His bid to free Washington from the grips of the money monster will start with his own campaign. Roemer says he will refuse to accept donations from corporations, PACs, or special-interest groups, and that he will limit personal donations to $100 per individual. Slate’s Dave Weigel has already pointed out that such an approach to fundraising will make it all but impossible to raise enough cash to launch a credible campaign—but Roemer is ignoring the naysayers.


“I will declare my independence from the ‘all I want is access’ money,” he says proudly, insisting that this is more than just campaign window garnish. Indeed, he says, “I happen to think this is key to fixing most of the problems that are ailing America.” It’s a bold claim, and I press him to outline specific policy proposals that will solve the problem. At first he demurs—“That’s for future times,” he says—but then, as though the thought is just occurring to him, he offers, “When Congress sees the success I have with my own campaign, they will turn and say, ‘How did you do that?’ and ‘How does that work, and how does the Internet work?’ I’m not going to dictate to them.”

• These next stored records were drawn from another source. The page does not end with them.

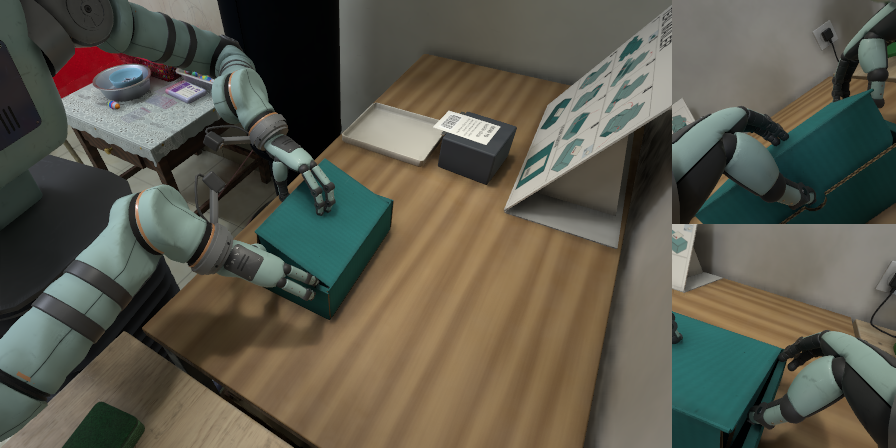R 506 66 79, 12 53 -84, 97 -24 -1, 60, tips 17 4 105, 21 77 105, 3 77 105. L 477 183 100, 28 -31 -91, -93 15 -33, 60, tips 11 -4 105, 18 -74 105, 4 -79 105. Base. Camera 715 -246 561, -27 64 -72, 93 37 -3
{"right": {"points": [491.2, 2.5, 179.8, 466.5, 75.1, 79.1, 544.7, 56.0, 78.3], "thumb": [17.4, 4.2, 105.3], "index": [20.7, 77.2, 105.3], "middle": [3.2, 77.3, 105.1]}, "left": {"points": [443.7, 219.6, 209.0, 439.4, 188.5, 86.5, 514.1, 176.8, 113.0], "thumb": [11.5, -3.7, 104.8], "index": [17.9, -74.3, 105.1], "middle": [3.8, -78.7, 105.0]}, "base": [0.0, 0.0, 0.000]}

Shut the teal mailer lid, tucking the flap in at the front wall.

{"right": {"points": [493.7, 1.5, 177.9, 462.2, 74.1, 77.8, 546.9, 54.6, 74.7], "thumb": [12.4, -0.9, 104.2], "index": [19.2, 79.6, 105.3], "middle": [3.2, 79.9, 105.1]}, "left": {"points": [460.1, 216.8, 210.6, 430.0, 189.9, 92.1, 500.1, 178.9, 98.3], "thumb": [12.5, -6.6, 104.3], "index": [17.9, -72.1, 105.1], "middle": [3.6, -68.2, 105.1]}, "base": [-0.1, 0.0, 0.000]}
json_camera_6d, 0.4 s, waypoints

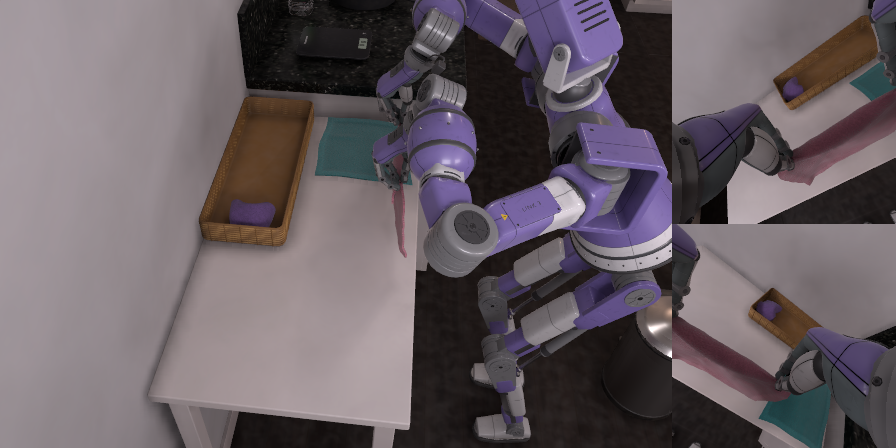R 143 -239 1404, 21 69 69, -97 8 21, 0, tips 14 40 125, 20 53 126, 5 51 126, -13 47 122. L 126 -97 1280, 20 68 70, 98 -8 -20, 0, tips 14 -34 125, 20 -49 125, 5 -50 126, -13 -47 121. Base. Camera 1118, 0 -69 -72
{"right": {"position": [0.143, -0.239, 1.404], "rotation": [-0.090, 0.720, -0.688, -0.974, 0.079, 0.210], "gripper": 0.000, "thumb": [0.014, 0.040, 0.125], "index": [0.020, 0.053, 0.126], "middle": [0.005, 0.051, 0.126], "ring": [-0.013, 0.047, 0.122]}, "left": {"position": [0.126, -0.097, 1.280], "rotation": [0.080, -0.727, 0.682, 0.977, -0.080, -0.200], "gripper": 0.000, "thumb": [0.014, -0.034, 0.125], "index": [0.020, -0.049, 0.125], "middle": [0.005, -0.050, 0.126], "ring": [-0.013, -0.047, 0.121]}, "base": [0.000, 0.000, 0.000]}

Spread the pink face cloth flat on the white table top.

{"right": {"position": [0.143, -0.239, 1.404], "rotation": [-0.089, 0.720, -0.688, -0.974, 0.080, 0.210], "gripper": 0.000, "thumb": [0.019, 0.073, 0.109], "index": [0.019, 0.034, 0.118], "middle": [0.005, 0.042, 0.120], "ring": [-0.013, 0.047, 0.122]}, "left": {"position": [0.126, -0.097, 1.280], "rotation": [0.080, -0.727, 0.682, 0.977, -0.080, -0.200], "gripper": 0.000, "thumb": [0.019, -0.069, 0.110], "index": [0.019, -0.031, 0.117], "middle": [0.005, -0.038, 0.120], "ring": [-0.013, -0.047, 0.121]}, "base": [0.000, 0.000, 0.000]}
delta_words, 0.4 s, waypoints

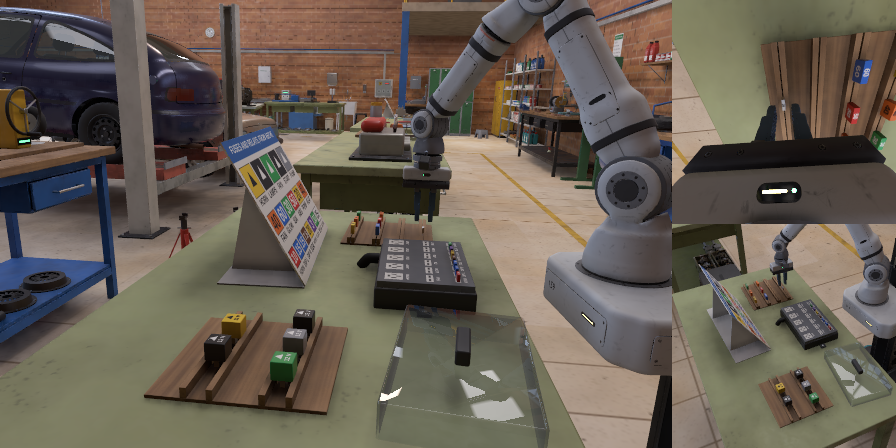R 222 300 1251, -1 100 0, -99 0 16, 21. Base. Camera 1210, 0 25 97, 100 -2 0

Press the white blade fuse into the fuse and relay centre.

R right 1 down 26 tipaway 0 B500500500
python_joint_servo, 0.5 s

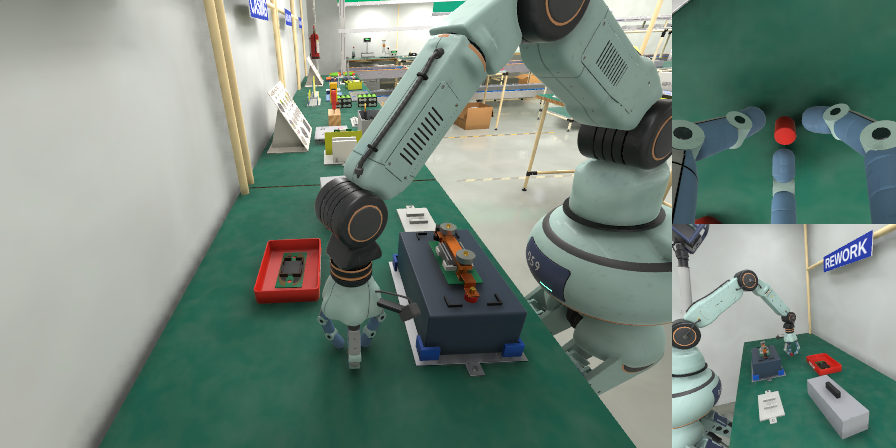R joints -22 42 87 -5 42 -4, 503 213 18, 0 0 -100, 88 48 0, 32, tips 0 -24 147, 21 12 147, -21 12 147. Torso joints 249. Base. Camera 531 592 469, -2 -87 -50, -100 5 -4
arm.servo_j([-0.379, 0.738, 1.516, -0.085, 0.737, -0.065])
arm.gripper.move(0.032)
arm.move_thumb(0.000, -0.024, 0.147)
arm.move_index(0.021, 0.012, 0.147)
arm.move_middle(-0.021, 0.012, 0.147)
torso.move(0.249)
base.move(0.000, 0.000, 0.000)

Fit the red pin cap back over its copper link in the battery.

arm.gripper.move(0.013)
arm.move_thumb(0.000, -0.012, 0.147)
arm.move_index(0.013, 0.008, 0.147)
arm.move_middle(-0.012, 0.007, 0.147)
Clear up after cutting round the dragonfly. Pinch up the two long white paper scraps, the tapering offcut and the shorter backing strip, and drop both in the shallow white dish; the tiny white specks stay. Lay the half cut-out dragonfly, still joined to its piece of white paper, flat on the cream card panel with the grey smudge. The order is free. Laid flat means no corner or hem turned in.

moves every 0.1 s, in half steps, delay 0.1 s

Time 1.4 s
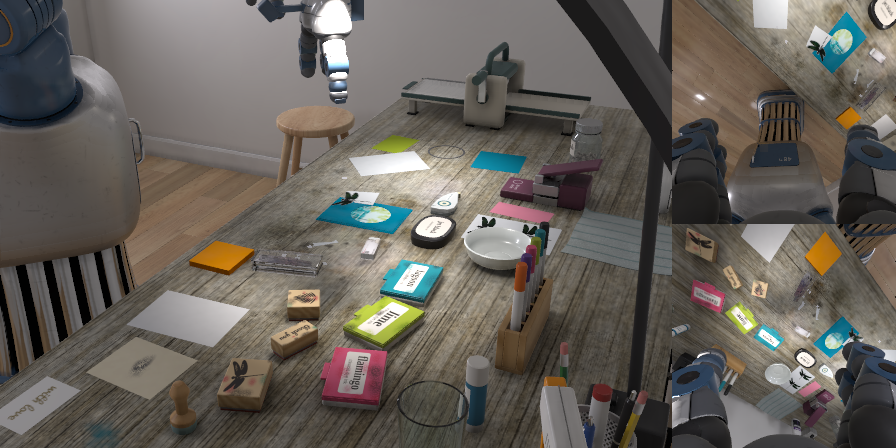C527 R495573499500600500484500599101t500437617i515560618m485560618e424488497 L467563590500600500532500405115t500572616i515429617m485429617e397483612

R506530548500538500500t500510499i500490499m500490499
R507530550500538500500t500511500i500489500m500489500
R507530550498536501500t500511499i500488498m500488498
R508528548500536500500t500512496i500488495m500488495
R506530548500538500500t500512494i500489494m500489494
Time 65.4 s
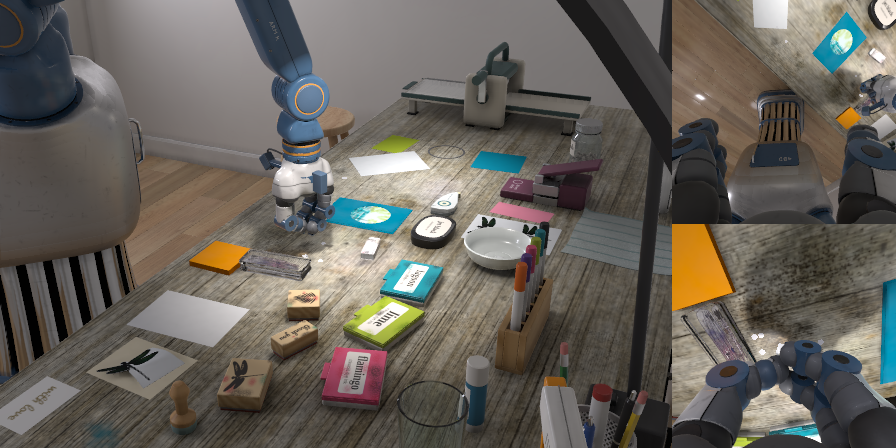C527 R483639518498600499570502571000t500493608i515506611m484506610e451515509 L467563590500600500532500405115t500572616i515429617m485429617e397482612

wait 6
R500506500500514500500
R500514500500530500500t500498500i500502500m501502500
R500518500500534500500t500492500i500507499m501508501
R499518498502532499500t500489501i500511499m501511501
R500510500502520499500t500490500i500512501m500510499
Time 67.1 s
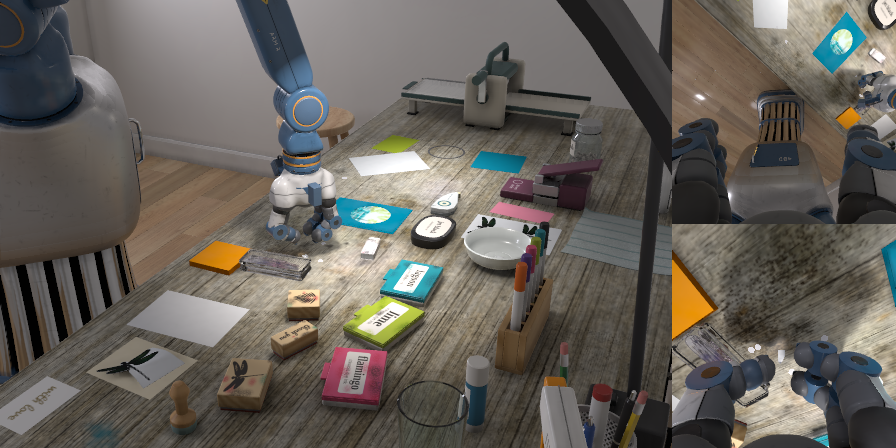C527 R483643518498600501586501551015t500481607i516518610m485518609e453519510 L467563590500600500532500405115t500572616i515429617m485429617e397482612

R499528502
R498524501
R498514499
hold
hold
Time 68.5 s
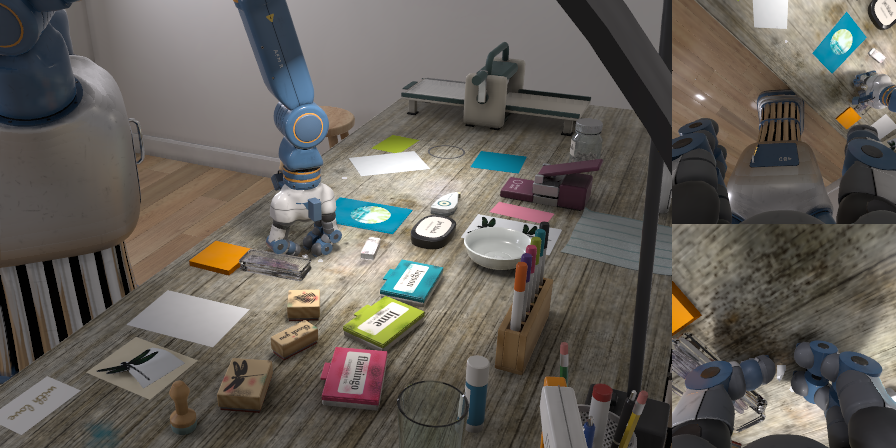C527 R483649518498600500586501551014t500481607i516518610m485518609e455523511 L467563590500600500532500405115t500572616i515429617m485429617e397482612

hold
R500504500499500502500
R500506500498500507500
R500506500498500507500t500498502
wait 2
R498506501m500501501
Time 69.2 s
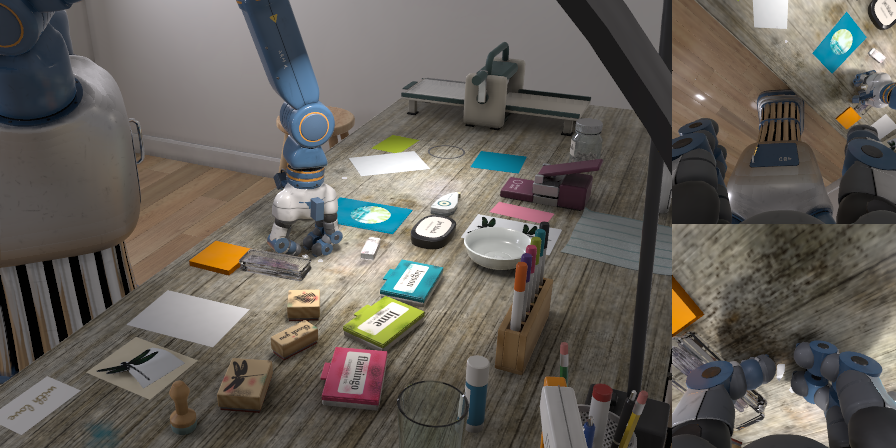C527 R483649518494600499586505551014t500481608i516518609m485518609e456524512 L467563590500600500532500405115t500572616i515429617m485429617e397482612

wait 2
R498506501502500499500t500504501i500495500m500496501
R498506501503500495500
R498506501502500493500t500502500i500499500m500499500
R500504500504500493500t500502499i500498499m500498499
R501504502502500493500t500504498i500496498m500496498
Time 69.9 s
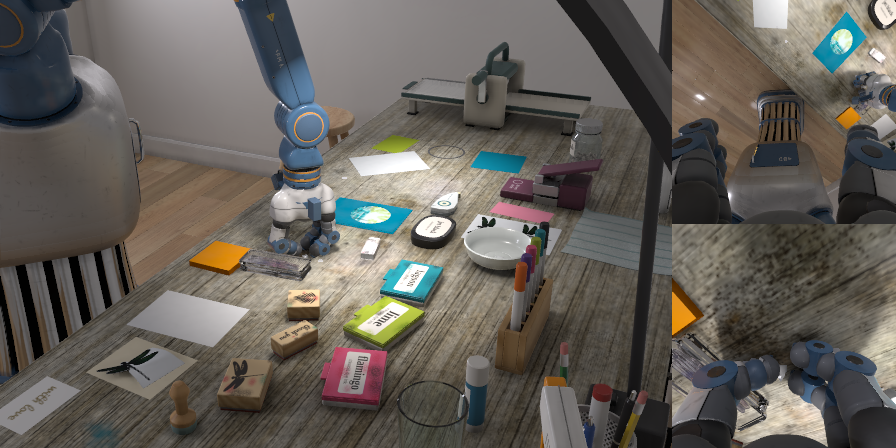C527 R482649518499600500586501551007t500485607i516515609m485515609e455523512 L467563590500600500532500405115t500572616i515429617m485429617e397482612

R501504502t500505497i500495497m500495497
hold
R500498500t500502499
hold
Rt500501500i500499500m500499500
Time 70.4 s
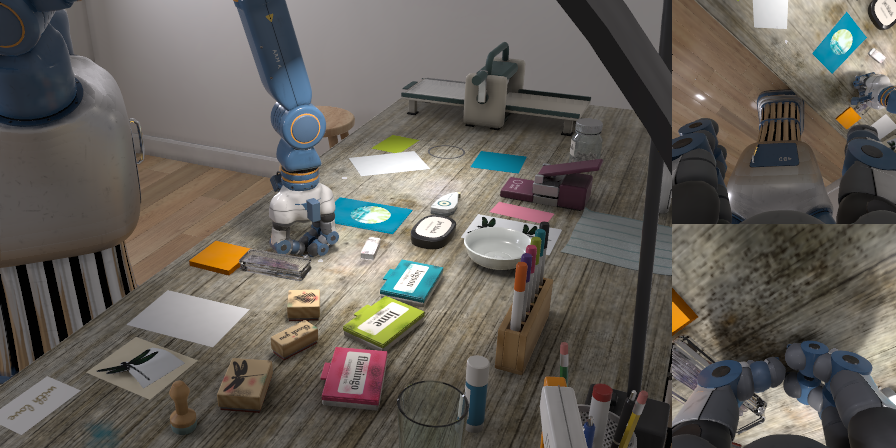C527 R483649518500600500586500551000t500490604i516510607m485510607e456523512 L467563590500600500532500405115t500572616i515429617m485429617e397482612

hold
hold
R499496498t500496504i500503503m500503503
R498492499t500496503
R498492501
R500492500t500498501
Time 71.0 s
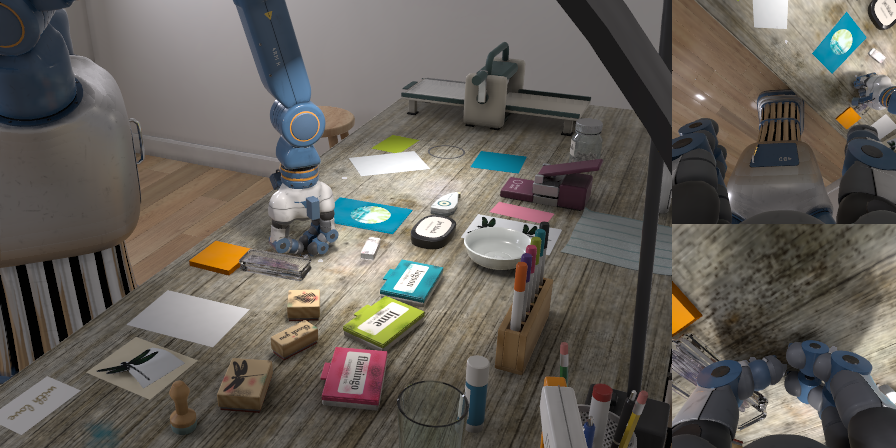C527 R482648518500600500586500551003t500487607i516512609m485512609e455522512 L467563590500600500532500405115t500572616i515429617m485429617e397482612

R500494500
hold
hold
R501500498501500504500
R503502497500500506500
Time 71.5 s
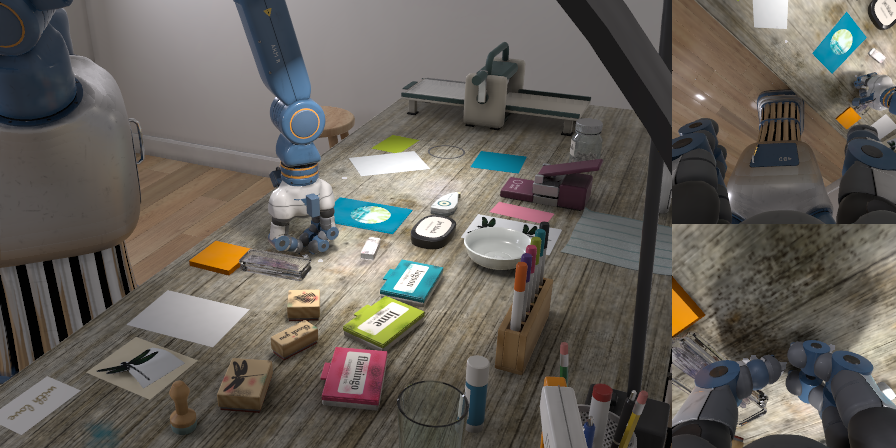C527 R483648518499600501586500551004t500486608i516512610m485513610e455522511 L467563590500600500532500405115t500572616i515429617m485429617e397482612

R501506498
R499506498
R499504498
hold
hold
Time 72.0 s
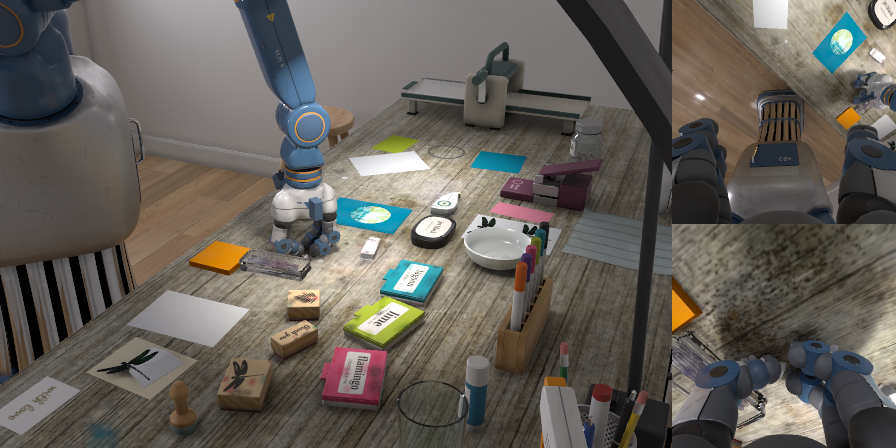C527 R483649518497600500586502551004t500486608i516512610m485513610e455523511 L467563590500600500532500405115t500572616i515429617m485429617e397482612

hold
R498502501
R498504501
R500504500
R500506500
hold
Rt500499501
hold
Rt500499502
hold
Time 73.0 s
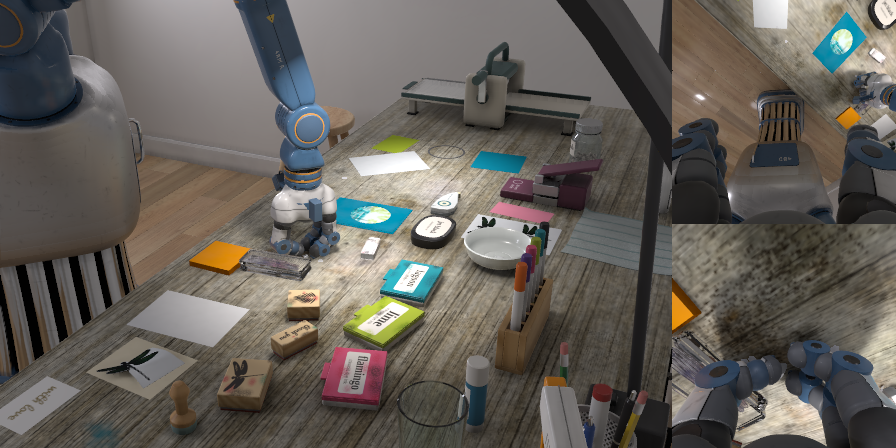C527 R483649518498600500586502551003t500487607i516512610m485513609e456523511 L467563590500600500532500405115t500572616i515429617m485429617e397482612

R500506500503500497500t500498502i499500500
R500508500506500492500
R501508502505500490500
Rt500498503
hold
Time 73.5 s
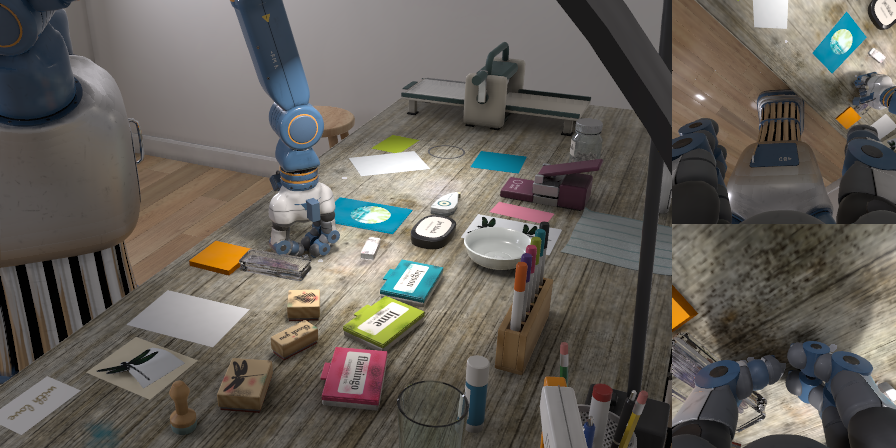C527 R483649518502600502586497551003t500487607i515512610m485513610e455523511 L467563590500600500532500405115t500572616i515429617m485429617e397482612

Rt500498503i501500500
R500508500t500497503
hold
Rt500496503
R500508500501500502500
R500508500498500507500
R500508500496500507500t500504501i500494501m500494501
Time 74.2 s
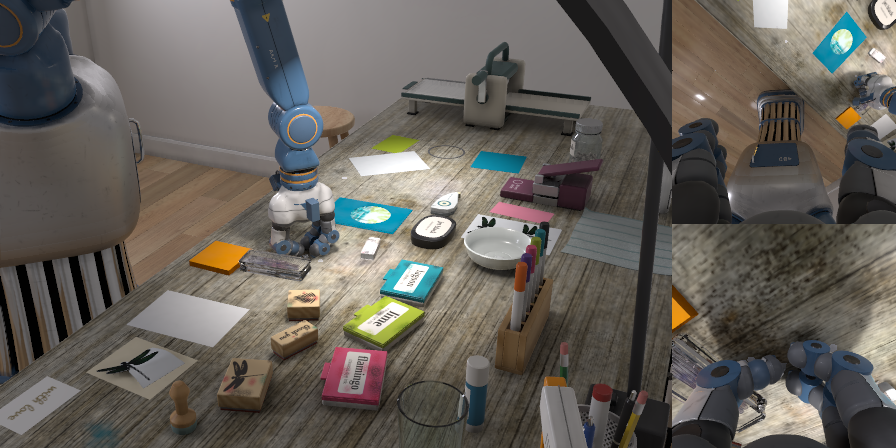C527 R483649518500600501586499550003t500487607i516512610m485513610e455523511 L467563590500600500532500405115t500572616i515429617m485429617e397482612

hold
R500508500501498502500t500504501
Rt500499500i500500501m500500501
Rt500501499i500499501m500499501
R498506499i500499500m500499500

Robert Mann, a professor of mass communications at Louisiana State University, and a one-time reporter who covered Roemer when he was in Congress, says the politician has always relished being perceived as a "maverick." As a conservative Democrat, he was one of the first members of the House of Representatives to cross party lines and work with Ronald Reagan. And, later, as a governor hoping for re-election he switched parties because, Mann speculates, "he saw that the state's politics were trending conservative, and he thought it would be easier to be re-elected." (Roemer, on the other hand, insists he switched parties to add partisan variety to the Democrat-dominated state. He points to Gov. Bobby Jindal's election as a success made possible, in part, by his own political trailblazing.)


Of course, this independence comes with some baggage that may not smell so rosy to GOP primary voters. As governor, Roemer vetoed an anti-abortion bill because, he says, it "didn't do enough to protect the life of the mother." And he has a record of supporting environmental regulations that will surely be viewed with suspicion by the party's more adamant climate skeptics.


But while Roemer's maverick persona has a mixed track record of electoral success, Mann says he still has the intuition of a good candidate. "If there's a politician that could talk a bird out of a tree, it would be Buddy Roemer," says Mann. "There's a refreshing quality to his rhetoric, and a freedom that comes with not being beholden to any party."


There may or may not be more to Buddy Roemer than an entertaining 20-minute interview. But even if rhetoric's all he's got, he'll still have an important place in the 2012 primary. Namely: on the stage, drawing attention to every other candidate's dance with the "money monster."


McKay Coppins reports on politics and culture for Newsweek.